Kurs Dolar Singapura Tembus Rp 11.500, Termahal dalam Sejarah

Putu Agus Pransuamitra, CNBC Indonesia
01 April 2020 09:49
Pandemi virus corona (COVID-19) masih memberikan dampak buruk ke rupiah, arus modal asing keluar (capital outflow) terus terjadi.
Foto: CNBC Indonesia/Muhammad Sabki
Jakarta, CNBC Indonesia - Nilai tukar dolar Singapura kembali memecahkan rekor tertinggi sepanjang sejarah pada perdagangan Selasa (31/3/2020) kemarin. Pandemi virus corona (COVID-19) masih memberikan dampak buruk ke rupiah, arus modal asing keluar (capital outflow) terus terjadi.

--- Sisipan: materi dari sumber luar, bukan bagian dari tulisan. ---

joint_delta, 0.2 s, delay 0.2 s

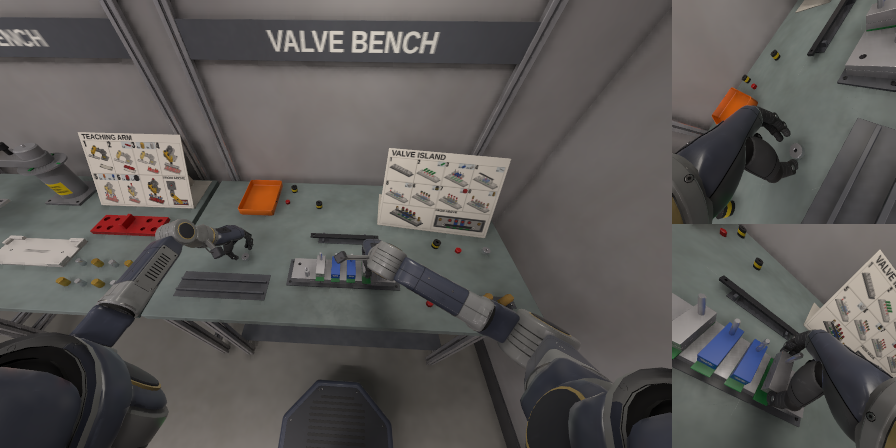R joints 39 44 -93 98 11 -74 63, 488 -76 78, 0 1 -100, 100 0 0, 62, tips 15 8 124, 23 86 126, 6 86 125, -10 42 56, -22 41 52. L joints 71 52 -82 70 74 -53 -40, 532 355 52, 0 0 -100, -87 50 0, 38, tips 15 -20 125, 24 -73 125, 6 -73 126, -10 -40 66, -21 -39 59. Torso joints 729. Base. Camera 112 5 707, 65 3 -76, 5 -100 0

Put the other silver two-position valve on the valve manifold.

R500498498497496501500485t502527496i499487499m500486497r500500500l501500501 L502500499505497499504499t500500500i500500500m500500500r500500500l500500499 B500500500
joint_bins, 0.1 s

Kurs dolar Singapura kemarin sempat menguat 0,37% ke level Rp 11.506,32/SG$, yang menjadi rekor termahal sepanjang sejarah. Memecahkan rekor sebelumnya Rp 11.490,23 yang dicapai di awal pekan. 

Sementara pada hari ini, Rabu (1/4/2020), dolar Singapura terkoreksi di level Rp 11.460,67 pada pukul 9:10 WIB.



Pandemi COVID-19 masih terus menjadi pemicu aksi jual di pasar keuangan RI sehingga memicu capital outflow. Sebagai negara emerging market, aset-aset di dalam negeri tentunya dianggap lebih berisiko ketika perekonomian global terancam resesi akibat COVID-19.

Berdasarkan data Johns Hopkins CSSE, hingga pagi ini kasus COVID-19 sudah "menyerang" 180 negara/wilayah, dengan lebih dari 850.000 terjangkit, 42.032 orang meninggal dunia dan 177.857 dinyatakan sembuh.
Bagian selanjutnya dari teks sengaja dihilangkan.